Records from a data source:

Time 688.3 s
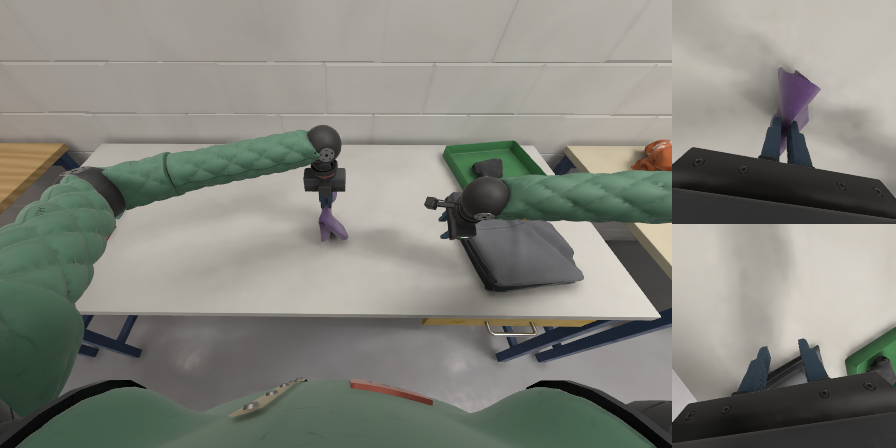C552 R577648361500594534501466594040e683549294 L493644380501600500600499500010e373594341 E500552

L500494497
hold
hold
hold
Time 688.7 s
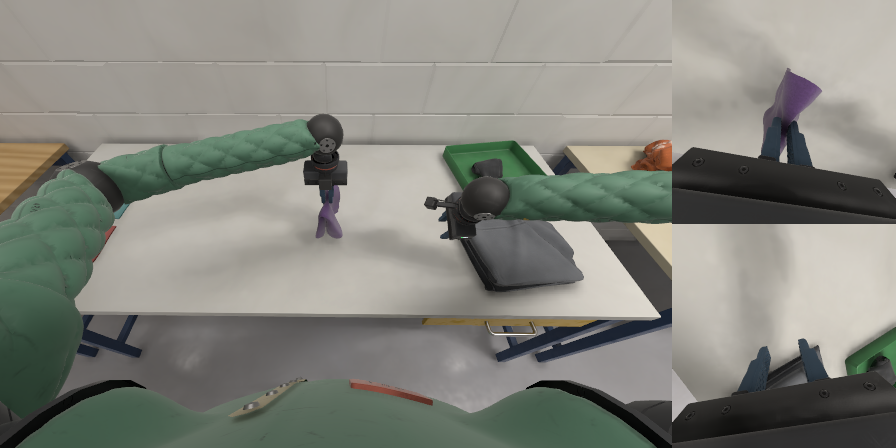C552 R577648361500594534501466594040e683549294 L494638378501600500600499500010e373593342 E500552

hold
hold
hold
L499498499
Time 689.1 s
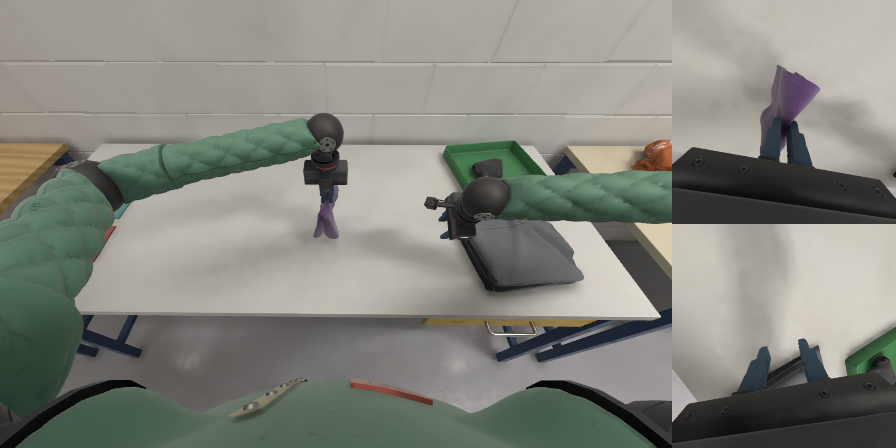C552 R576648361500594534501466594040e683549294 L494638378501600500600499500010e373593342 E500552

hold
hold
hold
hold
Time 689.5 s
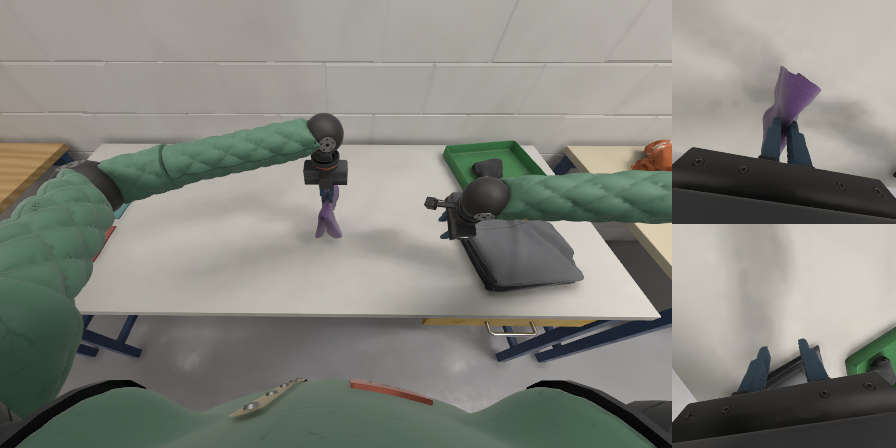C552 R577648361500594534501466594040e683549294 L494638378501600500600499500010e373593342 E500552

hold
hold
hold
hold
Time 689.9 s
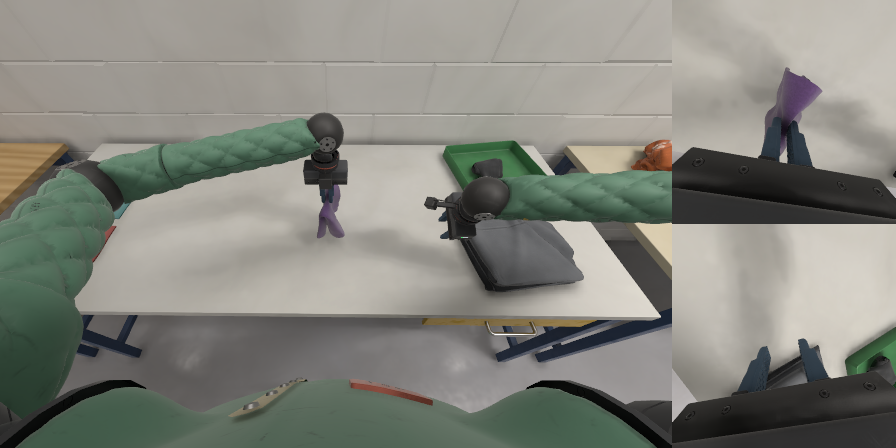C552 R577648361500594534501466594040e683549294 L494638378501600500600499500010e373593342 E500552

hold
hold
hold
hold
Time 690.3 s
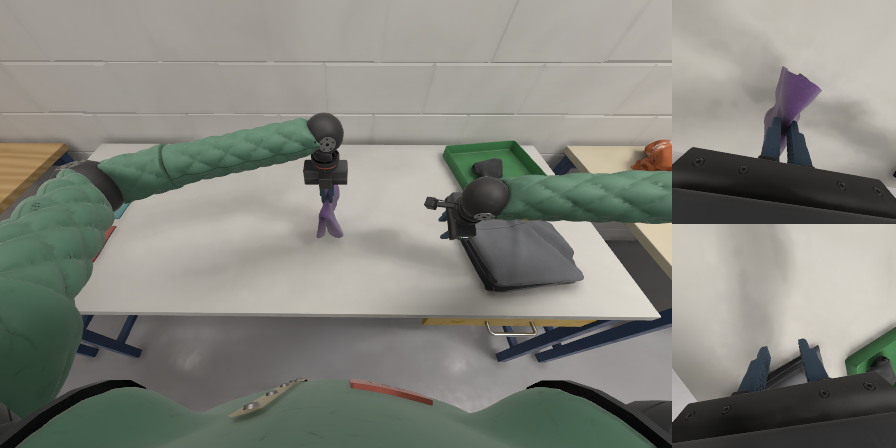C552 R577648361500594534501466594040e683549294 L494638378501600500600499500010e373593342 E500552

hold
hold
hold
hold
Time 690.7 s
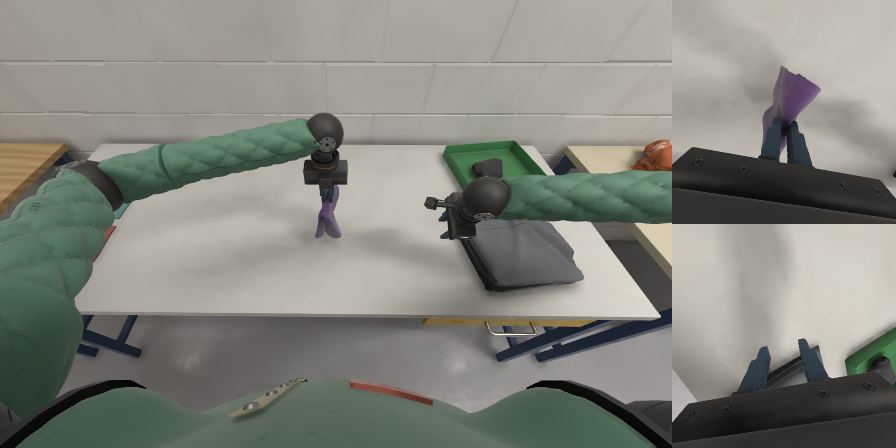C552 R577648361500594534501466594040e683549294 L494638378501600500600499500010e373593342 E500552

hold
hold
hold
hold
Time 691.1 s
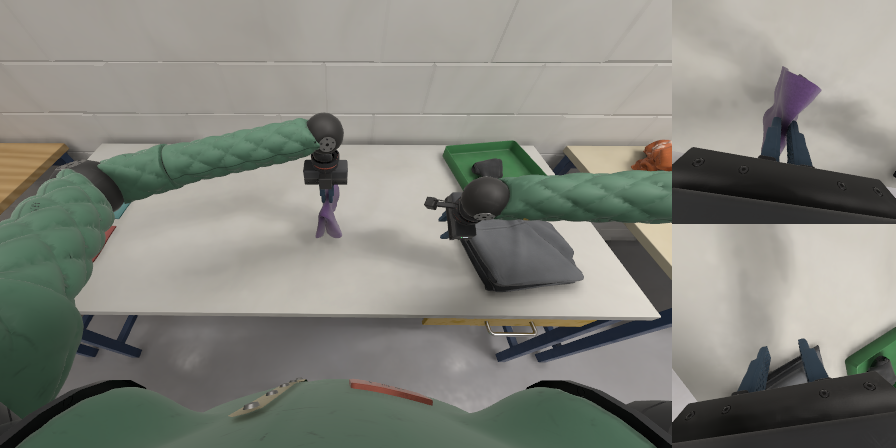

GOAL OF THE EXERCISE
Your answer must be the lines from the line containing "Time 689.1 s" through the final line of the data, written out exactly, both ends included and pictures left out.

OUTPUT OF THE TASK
Time 689.1 s
C552 R576648361500594534501466594040e683549294 L494638378501600500600499500010e373593342 E500552

hold
hold
hold
hold
Time 689.5 s
C552 R577648361500594534501466594040e683549294 L494638378501600500600499500010e373593342 E500552

hold
hold
hold
hold
Time 689.9 s
C552 R577648361500594534501466594040e683549294 L494638378501600500600499500010e373593342 E500552

hold
hold
hold
hold
Time 690.3 s
C552 R577648361500594534501466594040e683549294 L494638378501600500600499500010e373593342 E500552

hold
hold
hold
hold
Time 690.7 s
C552 R577648361500594534501466594040e683549294 L494638378501600500600499500010e373593342 E500552

hold
hold
hold
hold
Time 691.1 s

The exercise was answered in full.